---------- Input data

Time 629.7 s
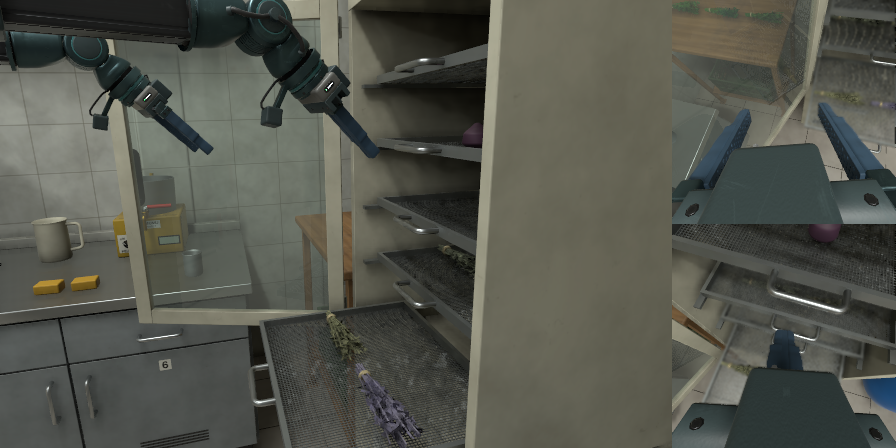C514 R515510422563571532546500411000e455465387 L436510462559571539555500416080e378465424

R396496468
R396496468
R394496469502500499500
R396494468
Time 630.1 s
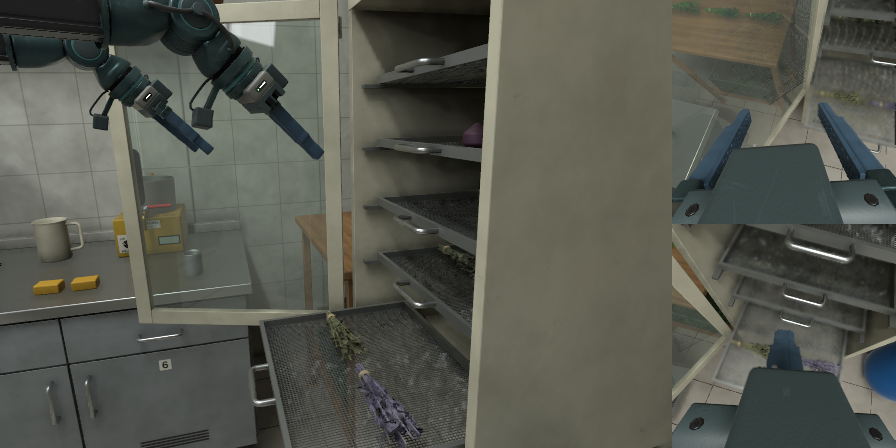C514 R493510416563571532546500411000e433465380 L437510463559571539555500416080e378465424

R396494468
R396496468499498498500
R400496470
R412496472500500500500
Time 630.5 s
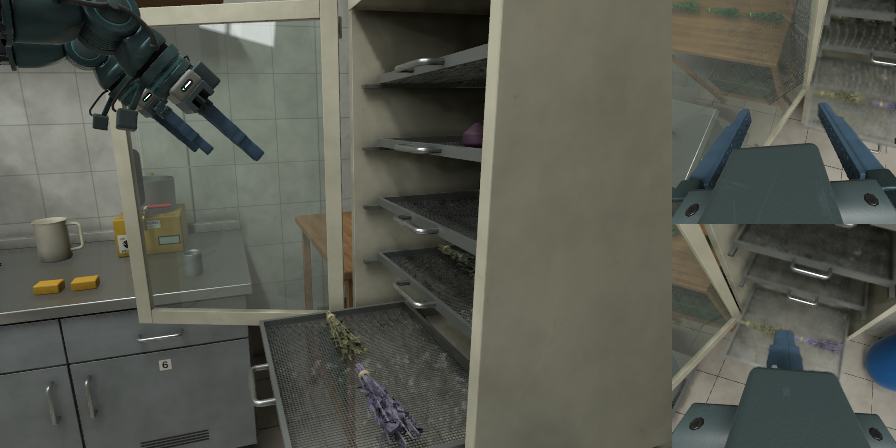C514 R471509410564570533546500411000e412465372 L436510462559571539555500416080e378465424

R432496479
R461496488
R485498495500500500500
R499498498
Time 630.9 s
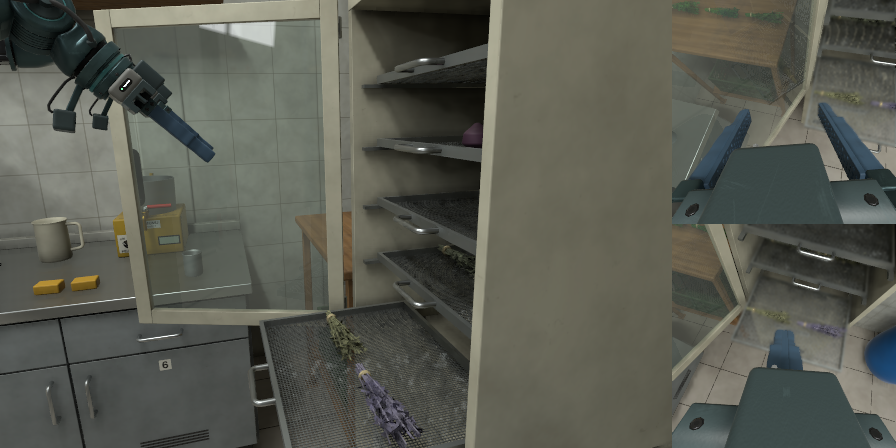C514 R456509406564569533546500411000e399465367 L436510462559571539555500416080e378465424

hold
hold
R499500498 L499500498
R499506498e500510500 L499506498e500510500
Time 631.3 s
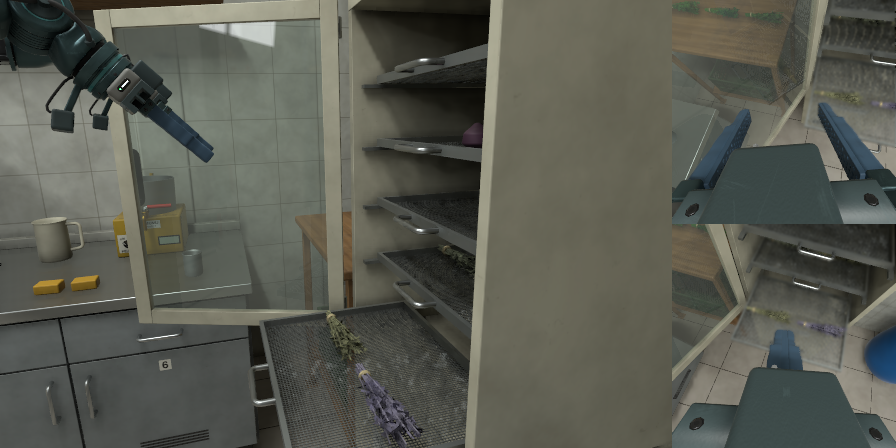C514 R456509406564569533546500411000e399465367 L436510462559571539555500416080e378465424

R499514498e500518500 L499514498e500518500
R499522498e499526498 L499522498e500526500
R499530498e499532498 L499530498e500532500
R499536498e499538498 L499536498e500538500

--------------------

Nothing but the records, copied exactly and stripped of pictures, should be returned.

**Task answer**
Time 629.7 s
C514 R515510422563571532546500411000e455465387 L436510462559571539555500416080e378465424

R396496468
R396496468
R394496469502500499500
R396494468
Time 630.1 s
C514 R493510416563571532546500411000e433465380 L437510463559571539555500416080e378465424

R396494468
R396496468499498498500
R400496470
R412496472500500500500
Time 630.5 s
C514 R471509410564570533546500411000e412465372 L436510462559571539555500416080e378465424

R432496479
R461496488
R485498495500500500500
R499498498
Time 630.9 s
C514 R456509406564569533546500411000e399465367 L436510462559571539555500416080e378465424

hold
hold
R499500498 L499500498
R499506498e500510500 L499506498e500510500
Time 631.3 s
C514 R456509406564569533546500411000e399465367 L436510462559571539555500416080e378465424

R499514498e500518500 L499514498e500518500
R499522498e499526498 L499522498e500526500
R499530498e499532498 L499530498e500532500
R499536498e499538498 L499536498e500538500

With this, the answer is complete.